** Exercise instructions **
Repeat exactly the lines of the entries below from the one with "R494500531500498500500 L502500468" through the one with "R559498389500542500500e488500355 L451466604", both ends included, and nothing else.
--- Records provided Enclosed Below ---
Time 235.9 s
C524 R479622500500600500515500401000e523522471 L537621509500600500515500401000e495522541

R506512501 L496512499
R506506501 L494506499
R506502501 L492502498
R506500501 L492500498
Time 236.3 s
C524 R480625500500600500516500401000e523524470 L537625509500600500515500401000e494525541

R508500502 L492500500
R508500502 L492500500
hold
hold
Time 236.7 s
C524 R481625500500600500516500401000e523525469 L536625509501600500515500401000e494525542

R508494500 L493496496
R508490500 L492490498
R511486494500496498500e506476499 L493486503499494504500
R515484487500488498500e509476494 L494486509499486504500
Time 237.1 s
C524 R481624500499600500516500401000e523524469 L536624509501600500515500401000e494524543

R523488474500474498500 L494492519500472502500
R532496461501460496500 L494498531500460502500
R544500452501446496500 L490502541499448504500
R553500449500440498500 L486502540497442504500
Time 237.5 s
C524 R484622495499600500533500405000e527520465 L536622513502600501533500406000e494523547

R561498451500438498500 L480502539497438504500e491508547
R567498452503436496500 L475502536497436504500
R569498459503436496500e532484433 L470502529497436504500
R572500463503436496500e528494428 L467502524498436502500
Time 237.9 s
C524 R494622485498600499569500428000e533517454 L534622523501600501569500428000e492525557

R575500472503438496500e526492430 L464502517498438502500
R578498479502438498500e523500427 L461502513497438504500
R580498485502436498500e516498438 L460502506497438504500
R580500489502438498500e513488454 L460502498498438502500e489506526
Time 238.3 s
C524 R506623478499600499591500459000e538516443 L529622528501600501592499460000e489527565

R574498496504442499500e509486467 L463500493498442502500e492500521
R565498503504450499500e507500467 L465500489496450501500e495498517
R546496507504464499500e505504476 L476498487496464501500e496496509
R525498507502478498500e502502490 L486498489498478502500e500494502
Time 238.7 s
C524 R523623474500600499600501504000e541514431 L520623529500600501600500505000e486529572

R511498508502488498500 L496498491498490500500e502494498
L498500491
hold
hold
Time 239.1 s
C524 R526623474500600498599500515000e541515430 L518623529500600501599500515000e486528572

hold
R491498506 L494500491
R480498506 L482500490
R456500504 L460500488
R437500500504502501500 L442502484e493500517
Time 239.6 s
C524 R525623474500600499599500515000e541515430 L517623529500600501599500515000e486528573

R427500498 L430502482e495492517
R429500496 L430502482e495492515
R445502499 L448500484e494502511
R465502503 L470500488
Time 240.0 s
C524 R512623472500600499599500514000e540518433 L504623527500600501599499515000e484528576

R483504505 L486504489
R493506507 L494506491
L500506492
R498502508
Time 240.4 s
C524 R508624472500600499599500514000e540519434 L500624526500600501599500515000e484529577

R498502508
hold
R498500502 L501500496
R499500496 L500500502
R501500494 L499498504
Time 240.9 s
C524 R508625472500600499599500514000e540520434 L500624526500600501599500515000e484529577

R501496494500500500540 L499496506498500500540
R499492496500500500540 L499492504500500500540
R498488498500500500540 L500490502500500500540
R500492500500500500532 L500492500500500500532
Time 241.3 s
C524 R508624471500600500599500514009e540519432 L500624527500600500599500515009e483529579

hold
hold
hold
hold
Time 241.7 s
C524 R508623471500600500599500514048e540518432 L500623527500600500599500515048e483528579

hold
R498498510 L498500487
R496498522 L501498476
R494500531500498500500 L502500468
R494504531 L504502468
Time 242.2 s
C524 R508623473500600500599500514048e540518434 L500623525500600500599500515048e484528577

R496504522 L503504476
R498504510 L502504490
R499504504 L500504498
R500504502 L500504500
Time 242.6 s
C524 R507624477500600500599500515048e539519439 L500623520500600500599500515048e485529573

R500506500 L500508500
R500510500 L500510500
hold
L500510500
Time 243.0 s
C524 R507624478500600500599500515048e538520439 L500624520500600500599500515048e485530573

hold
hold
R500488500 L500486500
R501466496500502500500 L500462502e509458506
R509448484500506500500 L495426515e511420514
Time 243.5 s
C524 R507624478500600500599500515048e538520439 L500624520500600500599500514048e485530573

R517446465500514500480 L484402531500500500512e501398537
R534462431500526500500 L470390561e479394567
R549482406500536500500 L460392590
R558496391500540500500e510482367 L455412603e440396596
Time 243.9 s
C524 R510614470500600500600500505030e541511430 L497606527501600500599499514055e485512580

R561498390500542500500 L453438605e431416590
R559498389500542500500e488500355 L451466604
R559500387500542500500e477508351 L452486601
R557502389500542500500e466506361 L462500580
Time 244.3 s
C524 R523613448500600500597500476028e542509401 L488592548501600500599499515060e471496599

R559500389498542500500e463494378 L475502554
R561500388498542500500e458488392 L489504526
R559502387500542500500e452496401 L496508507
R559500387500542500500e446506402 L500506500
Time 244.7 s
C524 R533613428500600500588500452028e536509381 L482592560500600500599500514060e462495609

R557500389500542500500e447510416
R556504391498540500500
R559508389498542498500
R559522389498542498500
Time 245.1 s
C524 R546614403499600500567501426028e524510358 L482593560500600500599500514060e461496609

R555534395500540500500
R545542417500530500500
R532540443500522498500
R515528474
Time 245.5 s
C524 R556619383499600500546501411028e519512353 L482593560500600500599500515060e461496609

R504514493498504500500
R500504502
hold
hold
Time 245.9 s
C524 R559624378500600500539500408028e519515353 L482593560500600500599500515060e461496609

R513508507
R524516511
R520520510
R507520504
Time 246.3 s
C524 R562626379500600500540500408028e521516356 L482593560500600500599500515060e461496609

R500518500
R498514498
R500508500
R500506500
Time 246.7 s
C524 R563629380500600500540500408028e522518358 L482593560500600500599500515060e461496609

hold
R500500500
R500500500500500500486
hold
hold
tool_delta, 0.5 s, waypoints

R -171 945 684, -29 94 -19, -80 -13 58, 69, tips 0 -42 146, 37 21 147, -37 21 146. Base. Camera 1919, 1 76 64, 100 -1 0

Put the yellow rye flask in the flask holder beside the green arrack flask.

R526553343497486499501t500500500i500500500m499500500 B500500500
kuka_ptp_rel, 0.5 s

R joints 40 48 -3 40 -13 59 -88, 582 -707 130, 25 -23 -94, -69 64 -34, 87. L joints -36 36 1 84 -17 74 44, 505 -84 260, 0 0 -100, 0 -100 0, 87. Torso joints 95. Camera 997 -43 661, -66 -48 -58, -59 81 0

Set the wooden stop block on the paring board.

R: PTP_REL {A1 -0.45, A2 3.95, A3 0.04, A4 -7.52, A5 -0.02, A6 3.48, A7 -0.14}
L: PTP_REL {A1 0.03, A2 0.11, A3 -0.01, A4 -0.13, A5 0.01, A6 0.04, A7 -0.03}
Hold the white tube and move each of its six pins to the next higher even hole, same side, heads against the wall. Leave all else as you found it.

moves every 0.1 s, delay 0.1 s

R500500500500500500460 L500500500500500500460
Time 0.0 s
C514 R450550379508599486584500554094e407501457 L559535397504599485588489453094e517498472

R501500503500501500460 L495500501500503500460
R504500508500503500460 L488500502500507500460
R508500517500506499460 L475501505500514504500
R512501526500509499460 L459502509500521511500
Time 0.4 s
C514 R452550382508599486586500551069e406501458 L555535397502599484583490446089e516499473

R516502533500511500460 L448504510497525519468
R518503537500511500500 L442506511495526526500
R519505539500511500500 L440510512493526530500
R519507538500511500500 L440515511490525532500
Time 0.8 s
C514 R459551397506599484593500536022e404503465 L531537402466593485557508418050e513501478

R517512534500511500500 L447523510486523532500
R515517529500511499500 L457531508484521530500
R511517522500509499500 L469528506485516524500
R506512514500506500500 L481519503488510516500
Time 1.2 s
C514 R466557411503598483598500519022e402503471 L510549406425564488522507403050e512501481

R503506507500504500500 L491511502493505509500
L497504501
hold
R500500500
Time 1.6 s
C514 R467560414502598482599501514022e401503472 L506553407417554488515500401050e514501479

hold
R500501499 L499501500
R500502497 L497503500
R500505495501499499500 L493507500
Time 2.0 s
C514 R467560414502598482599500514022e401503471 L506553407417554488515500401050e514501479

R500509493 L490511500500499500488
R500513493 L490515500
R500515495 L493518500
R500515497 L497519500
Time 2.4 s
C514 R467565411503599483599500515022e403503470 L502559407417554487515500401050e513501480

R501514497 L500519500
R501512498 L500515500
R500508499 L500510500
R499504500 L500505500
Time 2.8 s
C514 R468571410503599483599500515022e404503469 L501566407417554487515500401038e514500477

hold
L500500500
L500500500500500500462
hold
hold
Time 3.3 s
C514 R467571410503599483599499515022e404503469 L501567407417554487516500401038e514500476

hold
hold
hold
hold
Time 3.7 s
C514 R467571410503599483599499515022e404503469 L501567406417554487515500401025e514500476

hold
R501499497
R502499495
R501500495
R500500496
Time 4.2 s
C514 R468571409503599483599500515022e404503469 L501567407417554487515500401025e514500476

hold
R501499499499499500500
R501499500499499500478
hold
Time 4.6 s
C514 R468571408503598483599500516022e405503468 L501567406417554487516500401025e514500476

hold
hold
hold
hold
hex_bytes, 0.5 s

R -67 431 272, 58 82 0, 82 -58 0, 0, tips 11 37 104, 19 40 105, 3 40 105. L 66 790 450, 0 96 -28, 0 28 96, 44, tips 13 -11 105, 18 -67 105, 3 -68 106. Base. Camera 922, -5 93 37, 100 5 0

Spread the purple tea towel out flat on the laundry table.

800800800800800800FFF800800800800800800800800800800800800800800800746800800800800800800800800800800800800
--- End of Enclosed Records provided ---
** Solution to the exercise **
R494500531500498500500 L502500468
R494504531 L504502468
Time 242.2 s
C524 R508623473500600500599500514048e540518434 L500623525500600500599500515048e484528577

R496504522 L503504476
R498504510 L502504490
R499504504 L500504498
R500504502 L500504500
Time 242.6 s
C524 R507624477500600500599500515048e539519439 L500623520500600500599500515048e485529573

R500506500 L500508500
R500510500 L500510500
hold
L500510500
Time 243.0 s
C524 R507624478500600500599500515048e538520439 L500624520500600500599500515048e485530573

hold
hold
R500488500 L500486500
R501466496500502500500 L500462502e509458506
R509448484500506500500 L495426515e511420514
Time 243.5 s
C524 R507624478500600500599500515048e538520439 L500624520500600500599500514048e485530573

R517446465500514500480 L484402531500500500512e501398537
R534462431500526500500 L470390561e479394567
R549482406500536500500 L460392590
R558496391500540500500e510482367 L455412603e440396596
Time 243.9 s
C524 R510614470500600500600500505030e541511430 L497606527501600500599499514055e485512580

R561498390500542500500 L453438605e431416590
R559498389500542500500e488500355 L451466604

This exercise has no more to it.